7. Code execution and variable assignment
(1) Extract URL
Then add acode executionnode, which is used to retrieve the data from the previous step HTTP
The request returns the JSON
The public network that parses the image in the URL
The
The code is as follows:
import json
def main(arg1: dict) -> dict:
# arg1 是 HTTP 节点返回的 JSON 对象
# 根据 FastAPI 的返回结构,URL 在 'url' 字段中
image_url = arg1.get('url')
return {
"result": f"Image URL is {image_url}",
"picture_url": image_url
}
The node will output a file named picture_url
of the new variables.
(2) Update session variables
At the end of the process, add avariable assignmentnode. Its role is to take the new image output from the code execution node URL
Assigning a value to a session variable picture_url
. That way, when the next round of dialog begins, thepicture_url
It will then hold the address of the latest image, ensuring that the graph change function always works on the correct image.
8. Direct response
Finally, use thedirect responsenode to display the generated image to the user. The node can be configured to display HTTP
The image file returned by the requesting node.

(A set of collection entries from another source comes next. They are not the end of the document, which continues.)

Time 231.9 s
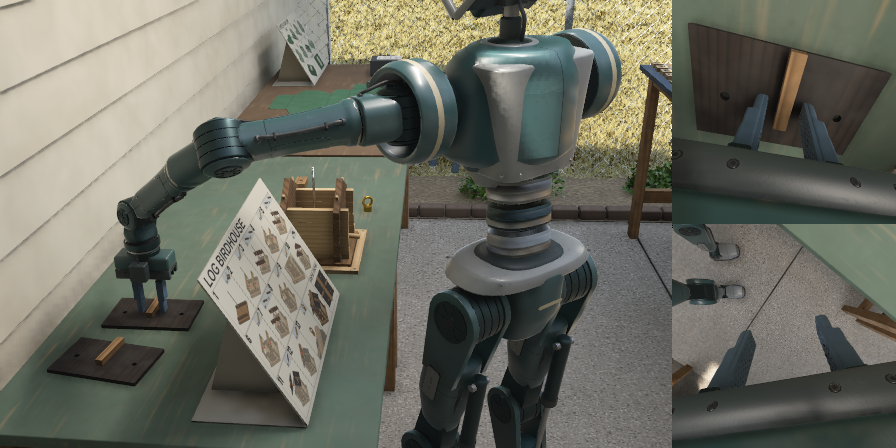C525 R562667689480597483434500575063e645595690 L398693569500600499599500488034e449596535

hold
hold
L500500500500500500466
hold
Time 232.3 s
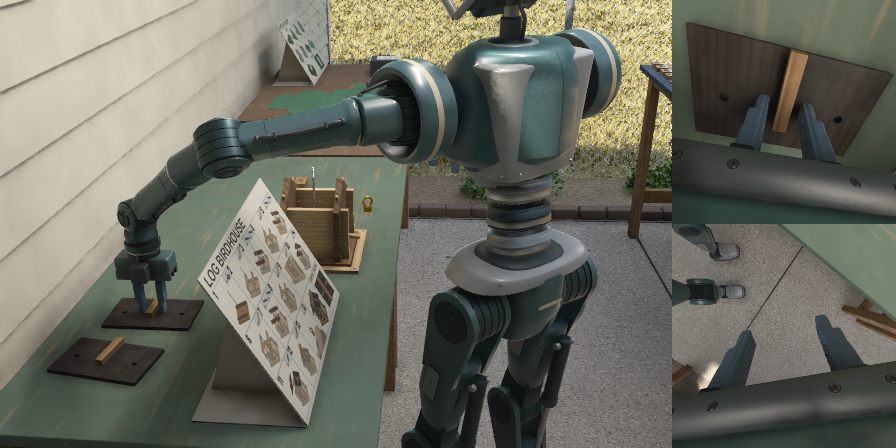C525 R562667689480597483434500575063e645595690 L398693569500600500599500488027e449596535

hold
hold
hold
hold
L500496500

Final Test and Verification
After completing the workflow build, you can click Dify
Preview" button in the upper right corner to test.
Test 1: Vincennes Chart
Enter the request:
Generate me an overbearing couplet to put on the door in a handsome script font
Previous couplet: Ambition for the future
Next couplet: A new chapter of ambitious endeavors
Banner: Great Expectations
The system successfully generated a picture of the couplet that met the requirements:
Test 2: Chart to Chart
In the same dialog, continue to enter modification commands:
Change the horizontal scroll of this couplet from "Great Expectations" to "Great Prospects".
The system understood the instructions and made changes based on the previous image, successfully replacing the crossword content:
Through the above process, an intelligent body capable of multi-round dialog and supporting text generation and image editing is built. The program cleverly combines the Dify
The ability to choreograph,ModelScope
modeling resources and cloud storage services for the implementation of complex AI
The application provides a cost-effective and efficient example.